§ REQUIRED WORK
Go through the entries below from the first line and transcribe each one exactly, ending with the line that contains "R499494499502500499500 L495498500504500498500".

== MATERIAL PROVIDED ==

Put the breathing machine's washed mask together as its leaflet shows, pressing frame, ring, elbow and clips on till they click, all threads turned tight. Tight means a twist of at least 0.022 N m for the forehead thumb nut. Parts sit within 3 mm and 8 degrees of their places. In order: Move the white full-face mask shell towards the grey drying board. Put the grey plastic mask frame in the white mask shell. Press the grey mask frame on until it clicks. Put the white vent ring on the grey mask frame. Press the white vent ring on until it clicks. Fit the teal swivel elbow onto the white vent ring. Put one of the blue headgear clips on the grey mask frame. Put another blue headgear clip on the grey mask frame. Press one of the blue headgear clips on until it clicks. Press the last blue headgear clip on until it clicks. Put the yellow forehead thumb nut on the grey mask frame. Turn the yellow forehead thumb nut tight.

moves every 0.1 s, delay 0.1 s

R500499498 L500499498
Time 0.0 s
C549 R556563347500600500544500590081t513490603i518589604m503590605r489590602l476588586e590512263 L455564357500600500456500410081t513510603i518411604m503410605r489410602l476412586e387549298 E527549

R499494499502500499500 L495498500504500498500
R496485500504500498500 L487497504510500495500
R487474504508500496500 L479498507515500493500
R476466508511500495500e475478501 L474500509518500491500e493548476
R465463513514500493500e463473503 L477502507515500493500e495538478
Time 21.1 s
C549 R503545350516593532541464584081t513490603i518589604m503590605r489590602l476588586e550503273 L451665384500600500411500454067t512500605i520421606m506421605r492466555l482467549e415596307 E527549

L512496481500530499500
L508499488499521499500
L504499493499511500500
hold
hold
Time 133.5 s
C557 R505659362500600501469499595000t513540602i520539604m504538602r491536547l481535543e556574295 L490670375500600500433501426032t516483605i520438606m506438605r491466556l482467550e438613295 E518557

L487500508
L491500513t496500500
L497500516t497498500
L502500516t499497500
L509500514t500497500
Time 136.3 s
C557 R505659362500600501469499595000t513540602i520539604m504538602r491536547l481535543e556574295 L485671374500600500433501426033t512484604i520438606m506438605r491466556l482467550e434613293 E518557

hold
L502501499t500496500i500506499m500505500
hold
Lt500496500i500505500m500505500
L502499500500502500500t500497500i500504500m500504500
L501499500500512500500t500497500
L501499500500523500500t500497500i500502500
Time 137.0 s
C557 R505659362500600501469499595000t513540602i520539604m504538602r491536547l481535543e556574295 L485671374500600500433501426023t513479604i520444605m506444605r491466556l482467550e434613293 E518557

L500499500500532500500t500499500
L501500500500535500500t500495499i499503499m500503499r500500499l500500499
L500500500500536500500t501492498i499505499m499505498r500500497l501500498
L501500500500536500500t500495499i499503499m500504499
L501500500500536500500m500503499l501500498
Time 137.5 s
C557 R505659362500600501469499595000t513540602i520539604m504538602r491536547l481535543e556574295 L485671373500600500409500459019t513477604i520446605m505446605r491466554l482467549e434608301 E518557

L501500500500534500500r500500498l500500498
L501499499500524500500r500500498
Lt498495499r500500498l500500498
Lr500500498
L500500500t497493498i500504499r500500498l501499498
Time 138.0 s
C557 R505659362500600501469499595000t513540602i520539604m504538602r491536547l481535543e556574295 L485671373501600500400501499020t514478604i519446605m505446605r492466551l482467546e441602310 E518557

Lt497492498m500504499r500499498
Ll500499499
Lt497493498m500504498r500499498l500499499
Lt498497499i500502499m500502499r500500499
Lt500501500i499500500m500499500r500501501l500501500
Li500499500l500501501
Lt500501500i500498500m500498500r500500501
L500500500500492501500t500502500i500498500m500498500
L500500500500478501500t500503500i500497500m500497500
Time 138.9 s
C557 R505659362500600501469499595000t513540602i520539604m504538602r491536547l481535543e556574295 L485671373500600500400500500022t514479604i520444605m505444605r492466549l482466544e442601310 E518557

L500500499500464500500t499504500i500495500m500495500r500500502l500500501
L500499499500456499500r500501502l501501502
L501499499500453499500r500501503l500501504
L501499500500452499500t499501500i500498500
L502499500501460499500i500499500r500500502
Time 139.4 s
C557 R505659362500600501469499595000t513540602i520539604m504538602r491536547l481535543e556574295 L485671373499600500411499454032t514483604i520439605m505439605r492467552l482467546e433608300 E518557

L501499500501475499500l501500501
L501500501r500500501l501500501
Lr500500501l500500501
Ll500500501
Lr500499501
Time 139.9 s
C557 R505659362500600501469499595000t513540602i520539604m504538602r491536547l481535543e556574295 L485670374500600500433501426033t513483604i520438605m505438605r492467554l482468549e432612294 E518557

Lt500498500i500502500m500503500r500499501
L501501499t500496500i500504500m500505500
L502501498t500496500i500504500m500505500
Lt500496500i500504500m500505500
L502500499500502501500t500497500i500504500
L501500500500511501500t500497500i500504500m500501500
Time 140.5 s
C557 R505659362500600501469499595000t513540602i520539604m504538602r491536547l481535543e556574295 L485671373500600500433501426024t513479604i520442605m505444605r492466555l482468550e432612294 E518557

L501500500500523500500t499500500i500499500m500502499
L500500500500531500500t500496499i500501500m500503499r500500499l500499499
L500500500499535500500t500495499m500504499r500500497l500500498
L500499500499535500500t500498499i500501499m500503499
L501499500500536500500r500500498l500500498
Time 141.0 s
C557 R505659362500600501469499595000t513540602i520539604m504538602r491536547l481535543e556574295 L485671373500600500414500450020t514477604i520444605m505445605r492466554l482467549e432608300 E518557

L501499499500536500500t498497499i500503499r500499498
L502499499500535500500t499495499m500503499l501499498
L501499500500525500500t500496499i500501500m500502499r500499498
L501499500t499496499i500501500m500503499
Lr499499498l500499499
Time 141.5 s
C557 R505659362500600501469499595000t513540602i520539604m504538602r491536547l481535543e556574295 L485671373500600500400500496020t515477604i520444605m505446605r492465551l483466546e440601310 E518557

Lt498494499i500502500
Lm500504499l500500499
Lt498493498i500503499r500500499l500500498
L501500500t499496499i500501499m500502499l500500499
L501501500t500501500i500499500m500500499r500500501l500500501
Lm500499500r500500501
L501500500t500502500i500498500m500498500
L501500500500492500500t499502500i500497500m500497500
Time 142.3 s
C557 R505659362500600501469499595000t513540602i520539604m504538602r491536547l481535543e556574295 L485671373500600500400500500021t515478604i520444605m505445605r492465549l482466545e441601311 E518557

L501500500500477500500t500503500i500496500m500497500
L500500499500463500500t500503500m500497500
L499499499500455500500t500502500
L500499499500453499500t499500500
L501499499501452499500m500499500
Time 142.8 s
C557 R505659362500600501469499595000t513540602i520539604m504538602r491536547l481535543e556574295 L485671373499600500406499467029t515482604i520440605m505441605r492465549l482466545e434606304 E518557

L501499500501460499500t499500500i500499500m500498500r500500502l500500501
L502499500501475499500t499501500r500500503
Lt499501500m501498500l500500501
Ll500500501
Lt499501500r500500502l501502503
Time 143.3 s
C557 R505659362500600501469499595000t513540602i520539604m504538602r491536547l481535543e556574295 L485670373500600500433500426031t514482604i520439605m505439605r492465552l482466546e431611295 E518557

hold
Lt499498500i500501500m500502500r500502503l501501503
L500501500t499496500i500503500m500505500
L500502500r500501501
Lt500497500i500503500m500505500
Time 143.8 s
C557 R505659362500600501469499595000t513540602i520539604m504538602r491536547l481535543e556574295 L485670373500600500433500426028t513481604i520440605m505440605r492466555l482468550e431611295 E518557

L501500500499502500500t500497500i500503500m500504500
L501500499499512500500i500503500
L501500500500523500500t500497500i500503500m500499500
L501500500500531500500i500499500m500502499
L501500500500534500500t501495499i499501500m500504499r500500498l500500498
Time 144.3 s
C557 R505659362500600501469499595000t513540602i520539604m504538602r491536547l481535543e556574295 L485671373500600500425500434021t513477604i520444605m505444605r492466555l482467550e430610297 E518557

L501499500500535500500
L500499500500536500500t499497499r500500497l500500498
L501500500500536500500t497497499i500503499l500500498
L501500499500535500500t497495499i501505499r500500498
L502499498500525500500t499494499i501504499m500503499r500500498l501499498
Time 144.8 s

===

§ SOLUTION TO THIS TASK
Put the breathing machine's washed mask together as its leaflet shows, pressing frame, ring, elbow and clips on till they click, all threads turned tight. Tight means a twist of at least 0.022 N m for the forehead thumb nut. Parts sit within 3 mm and 8 degrees of their places. In order: Move the white full-face mask shell towards the grey drying board. Put the grey plastic mask frame in the white mask shell. Press the grey mask frame on until it clicks. Put the white vent ring on the grey mask frame. Press the white vent ring on until it clicks. Fit the teal swivel elbow onto the white vent ring. Put one of the blue headgear clips on the grey mask frame. Put another blue headgear clip on the grey mask frame. Press one of the blue headgear clips on until it clicks. Press the last blue headgear clip on until it clicks. Put the yellow forehead thumb nut on the grey mask frame. Turn the yellow forehead thumb nut tight.

moves every 0.1 s, delay 0.1 s

R500499498 L500499498
Time 0.0 s
C549 R556563347500600500544500590081t513490603i518589604m503590605r489590602l476588586e590512263 L455564357500600500456500410081t513510603i518411604m503410605r489410602l476412586e387549298 E527549

R499494499502500499500 L495498500504500498500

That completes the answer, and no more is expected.